A MP das redes sociais merecia debate
Está cada vez mais difícil analisar assuntos jurídicos no Brasil de forma minimamente descontaminada da política. Se o lema do governo é “Brasil acima de tudo, Deus acima de todos”, decerto a política já está acima de qualquer divindade, se não for sua razão de existir. A Medida provisória 1.068/21, alcunhada de "MP das Fake News", é um bom exemplo disso. Foi politizada ao extremo durante a semana, e seu conteúdo, que permite interessante discussão sobre o exercício das liberdades de expressão nas redes, foi deixado em segundo plano, ou tratado de forma superficial...
Está cada vez mais difícil analisar assuntos jurídicos no Brasil de forma minimamente descontaminada da política. Se o lema do governo é “Brasil acima de tudo, Deus acima de todos”, decerto a política já está acima de qualquer divindade, se não for sua razão de existir.
A Medida provisória 1.068/21, alcunhada de “MP das Fake News”, é um bom exemplo disso. Foi politizada ao extremo durante a semana, e seu conteúdo, que permite interessante discussão sobre o exercício das liberdades de expressão nas redes, foi deixado em segundo plano, ou tratado de forma superficial.
A MP não impede totalmente que as plataformas regulem o conteúdo dos usuários, como se tem dito; permite a elas uma espécie de licença seletiva. Temas afeitos a direitos autorais, pornografia, drogas e violência podem ser regulados; conteúdos opinativos, como religião, ideologia, ficam a cargo do Judiciário.
Claro, o texto é falho, tem áreas cinzentas mal construídas, o que pode ser facilmente detectado. Basta questionarmos: e quando o conteúdo ideológico for pornográfico, ou o religioso for violento? Ou ainda, vale a piada, quando a opinião for uma droga?
A MP também traz à baila uma discussão séria e antiga: queremos dar às plataformas poder de censura sobre o conteúdo dos usuários?
Não adianta nos reportarmos às experiências de outros países. Estamos no Brasil, em um país tão autoritário que o Judiciário ainda se arvora a determinar que se tarje de preto nome de políticos em matérias jornalísticas.
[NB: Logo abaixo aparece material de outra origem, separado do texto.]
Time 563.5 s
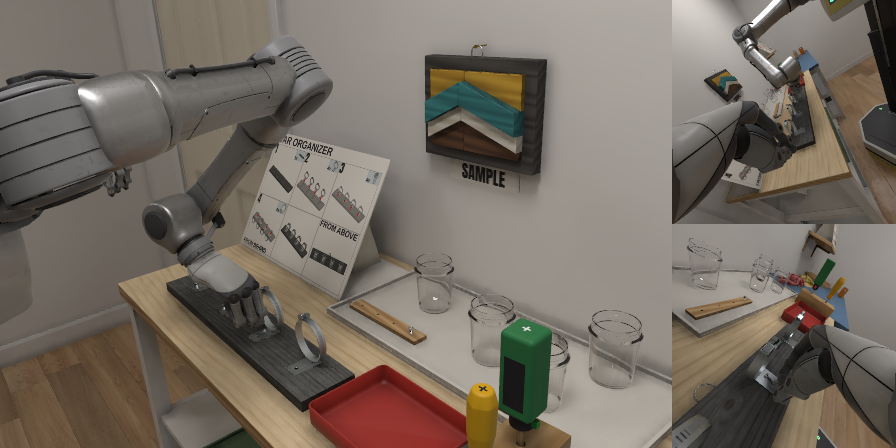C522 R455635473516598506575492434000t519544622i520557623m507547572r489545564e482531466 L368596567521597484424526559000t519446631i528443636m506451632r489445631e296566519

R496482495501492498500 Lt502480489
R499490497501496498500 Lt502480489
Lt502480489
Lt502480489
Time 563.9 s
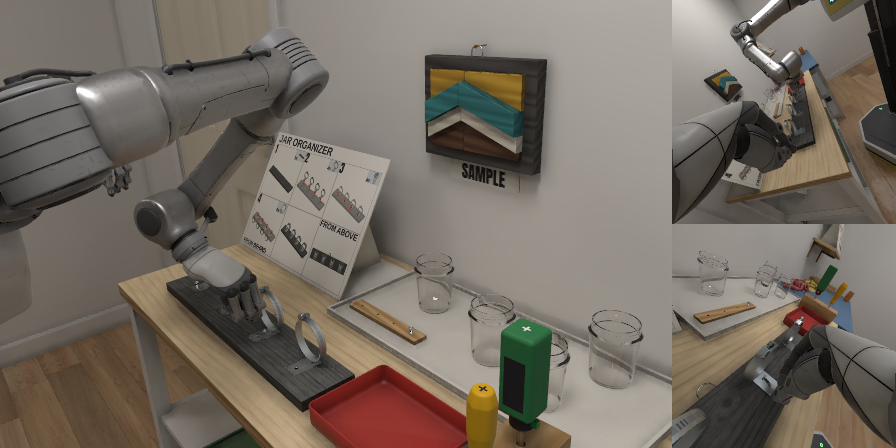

Aqui o buraco é mais embaixo, e o assunto precisa ser melhor discutido com a sociedade.
Se, por um lado, ninguém quer dar corda em robôs, ou palanque a malucos que proliferam desinformação, por outro, a aceitação de uma censura justificada em boa intenção de empresas privadas, uma espécie de “censura do bem”, é algo temerário.
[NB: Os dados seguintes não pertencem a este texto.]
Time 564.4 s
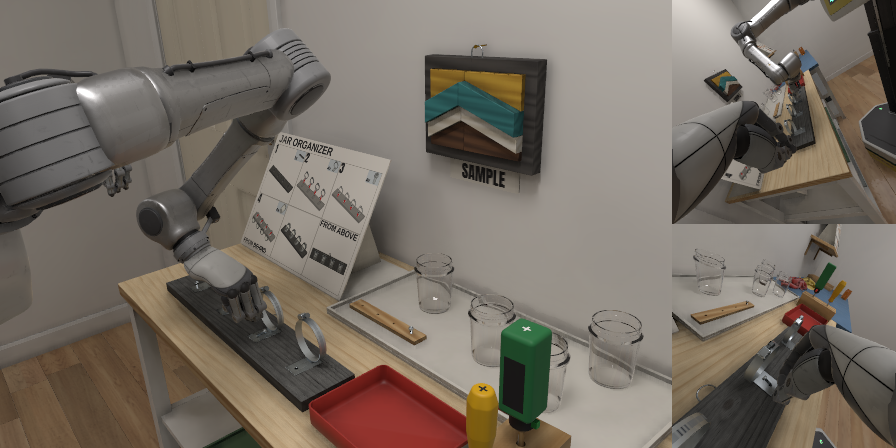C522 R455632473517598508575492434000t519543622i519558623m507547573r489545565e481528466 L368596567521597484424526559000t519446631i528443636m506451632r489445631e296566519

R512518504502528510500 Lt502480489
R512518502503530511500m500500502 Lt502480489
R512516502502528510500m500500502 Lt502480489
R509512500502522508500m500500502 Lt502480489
O debate é bom. No entanto, não está sendo feito, reféns que estamos da politização do tema.
Publicada na calada da noite, e vinda do fundo do poço do governo Bolsonaro, a medida teve inequívoco intuito de sinalizar às grandes plataformas que o governo não tolera restrições à propaganda de sua militância nas redes.
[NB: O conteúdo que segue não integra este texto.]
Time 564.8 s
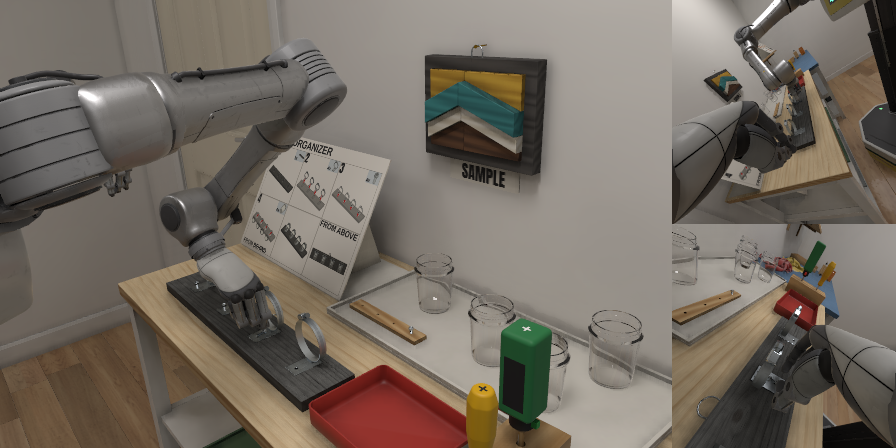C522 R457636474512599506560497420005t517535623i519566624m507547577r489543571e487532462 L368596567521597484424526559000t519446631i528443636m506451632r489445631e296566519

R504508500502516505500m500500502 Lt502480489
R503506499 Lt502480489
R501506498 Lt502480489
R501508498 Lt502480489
O recado, dado às vésperas das manifestações do dia 7, naturalmente causou alvoroço, tendo efeito similar ao de um elefante – ou outro animal com orelhas também grandes e compridas – em uma loja de cristais.
Sem que fosse maturada, sem nenhum cuidado procedimental, e sob uma urgência inexistente, à medida não restará outro fim senão o de ser devolvida pelo Congresso, ou rechaçada pelo STF.
A oposição está cuidando disso, e esse é seu papel político. Ao governo restarão como despojos de guerra os aplausos de seu séquito, sempre ávido por demonstrações de força.
No frigir dos ovos, a MP serviu aos políticos, engolfou a discussão jurídica, confundiu todo mundo, não promoveu debate algum, e da mesma forma desajeitada que entrou em cena dela sairá.
Quem sabe um dia o assunto volte e seja tratado da forma que merece. Por enquanto, ficará de castigo, virado para a parede, pensando no que fez até se arrepender de sua performance atabalhoada. E na companhia de seu autor, que parece estar mais ou menos na mesma situação.